Former IMPACT Knockouts superstar Gail Kim was the latest guest on Busted Open Radio to discuss whether she’d ever return to WWE, and how she’s enjoyed working as a producer. Highlights from the interview can be found below.
Recalls matchups being sloppy and having to tell the talent such:
Listen, there was one match recently where all the girls came back and they were literally almost crying and upset, and that match, I had no choice but to tell them, ‘Hey guys, sloppy.’ It was just not good, and I really didn’t have a positive that one time and there are gonna be moments like that but then I give them the pep talk afterwards. ‘Listen, you’re gonna have to forget about it. Now move forward and we’re gonna have to do better from this and we can’t have performances like that and when we have fans back, you know, you’re not gonna have room for error’ and so, even though some people hate holding people’s feet to the fire and keep them accountable, that’s the only way they are going to be better and ultimately when we have these conversations, most of them, the people who do wanna get better say, ‘No, that’s what I wanna hear, that’s what I need to get better’ so, they respect it. They just have to be open-minded and know that we’re coming from a good place.
Whether she thinks she’d ever go back to WWE:
Well, there are times — it’s funny because someone — okay, someone recently put me in a position of like, ‘Would you go work for them again?’ As a trainer or whatever, and I’m like to be honest, I’d probably get into a physical fight. That’s what I always say, only because I’ve experienced that company twice now and I hope it’s changed and I’ve heard from some people here and there that it has changed, but ultimately, my personality does not fit within that corporation. It’s too controlled for me. There are people okay with that who are okay with playing their game or whatever it is. I enjoy being myself, enjoying my passion in life where I don’t have to play games and where I feel I don’t gotta, you know, get into it with my boss because I feel like — I remember thinking when I went back to WWE, when I left TNA that first time, I remember being so upset that I had to leave TNA. I cried, I balled my eyes out and then I pulled myself together and I said, ‘Okay, you know what? I’m a stronger woman now. I’m stronger and wiser and I’m gonna go into this situation very optimistic and hope for the best’ and I went in there and it was the same all over again. I just think after two times, I would have even less patience and I still feel like a stronger, more wiser woman. Now, I just don’t think I would take any bullsh*t, right? So, for me, I don’t think they would like me is what I’m saying because I’m not gonna be a robot and I will fight for the women. I’m not just gonna take the business of the match if it’s something that’s wrong or uncomfortable and where I can work with it and they wouldn’t be open to hearing my thoughts and that’s the understanding I have it’s like there but I don’t know if that’s true.

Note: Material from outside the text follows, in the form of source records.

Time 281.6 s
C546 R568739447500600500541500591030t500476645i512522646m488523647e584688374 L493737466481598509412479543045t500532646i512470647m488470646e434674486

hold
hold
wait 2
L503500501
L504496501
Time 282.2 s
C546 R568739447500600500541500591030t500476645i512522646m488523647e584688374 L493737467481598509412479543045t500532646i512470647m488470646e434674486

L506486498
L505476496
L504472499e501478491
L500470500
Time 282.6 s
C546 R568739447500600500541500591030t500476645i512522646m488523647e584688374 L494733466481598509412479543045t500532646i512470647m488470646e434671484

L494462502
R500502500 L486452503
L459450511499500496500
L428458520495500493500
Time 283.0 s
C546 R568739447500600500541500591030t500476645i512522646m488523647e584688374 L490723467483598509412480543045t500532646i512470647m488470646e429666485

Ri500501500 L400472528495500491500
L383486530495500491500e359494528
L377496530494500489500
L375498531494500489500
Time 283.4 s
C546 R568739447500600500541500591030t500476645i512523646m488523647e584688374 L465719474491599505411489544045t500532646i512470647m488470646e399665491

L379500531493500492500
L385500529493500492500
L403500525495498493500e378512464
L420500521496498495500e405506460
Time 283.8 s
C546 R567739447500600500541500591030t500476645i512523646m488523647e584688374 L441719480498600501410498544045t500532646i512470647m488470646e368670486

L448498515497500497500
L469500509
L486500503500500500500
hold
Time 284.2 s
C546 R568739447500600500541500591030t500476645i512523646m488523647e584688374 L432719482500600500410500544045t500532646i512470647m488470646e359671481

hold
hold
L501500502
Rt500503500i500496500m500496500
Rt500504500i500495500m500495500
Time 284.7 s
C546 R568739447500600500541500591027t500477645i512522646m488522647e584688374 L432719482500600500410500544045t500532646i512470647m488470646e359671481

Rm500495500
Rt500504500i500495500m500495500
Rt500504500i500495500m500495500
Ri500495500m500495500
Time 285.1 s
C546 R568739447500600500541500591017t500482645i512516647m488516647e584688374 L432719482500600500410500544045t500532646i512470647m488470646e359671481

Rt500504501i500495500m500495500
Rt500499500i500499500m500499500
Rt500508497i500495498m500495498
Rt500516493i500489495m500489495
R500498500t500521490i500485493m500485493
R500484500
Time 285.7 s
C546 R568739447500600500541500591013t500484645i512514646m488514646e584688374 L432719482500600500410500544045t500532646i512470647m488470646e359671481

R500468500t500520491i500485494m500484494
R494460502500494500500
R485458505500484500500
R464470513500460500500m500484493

How she was an agent at times for men’s matches in IMPACT but mainly has her heart set in the knockouts division:
I feel like I’m very hands-on with the women. I have agented some of the guys’ matches here and there and of course I love producing and passing on knowledge in any way, male or female but my heart is with the women. I can’t lie about that. I’m very invested in that women’s division. It’s like my baby in a lot of ways and so when they knock it out of the park, my adrenaline’s just as high as theirs and I’m just so grateful that I get that feeling just watching them wrestle and accomplishing what we try to do together. It’s just a great feeling that I can get because I think if I wasn’t getting that feeling, I would probably be back in the ring because I’d miss it too much.